Thanks Lucas, in the end I ended up switching over to an nvidia card just recently. I had almost 6 months invested on this challenge but I’m mainly just getting started . Mainly wanted to learn a bit about Deep Learning without using an online service so nothing serious at this point. I was trying to get a upper-end budget AMD PC working with a reasonable performance on the lessons but it wasn’t to be.
Many of the issues I encountered while initially trying to get this working on the RX 580 were actually low level firmware issues in my case.
ASUS didn’t correctly set up compliant ACPI tables in the BIOS/firmware during the boot process. They seemed to use a kludge to get Ryzen CPU’s working in the first place. There were also other issues at this level which caused bricks when toggling preset values they had set. As a result rocm would not function correctly before getting to the docker stage.
Contacting ASUS was futile, they wouldn’t admit the defect, but offered to replace the board via RMA and this process in pandemic times is lengthy.
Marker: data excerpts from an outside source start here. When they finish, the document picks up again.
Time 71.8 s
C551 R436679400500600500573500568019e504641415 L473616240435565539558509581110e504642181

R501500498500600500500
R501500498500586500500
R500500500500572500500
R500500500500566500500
For those that may be running into similar issues, or run across this later. The critical issues for the mainboard seemed to stem from PCIE lines not being directly connected with the CPU. The only check I could find that’s visible when purchasing the board for these seemed to be whether the motherboard does/doesn’t support SLI/Crossfire which as far as I’m aware requires this.
The board/CPU may support PCIE Atomics needed by rocm but there may still be firmware level challenges to overcome. As far as I’m aware, no one with a SLI/Crossfire compatible mainboard has had issues issues.
The combo I worked with was an ASUS Prime B450 Plus which supported PCIE Atomics on the Ryzen 5 chip but would not enumerate the devices properly when an APU capable CPU was present alongside a GPU.
I read somewhere the problematic boards were translating PCIE lanes but I’m not enough of a wizard to dig that deep into the problem to confirm at this stage.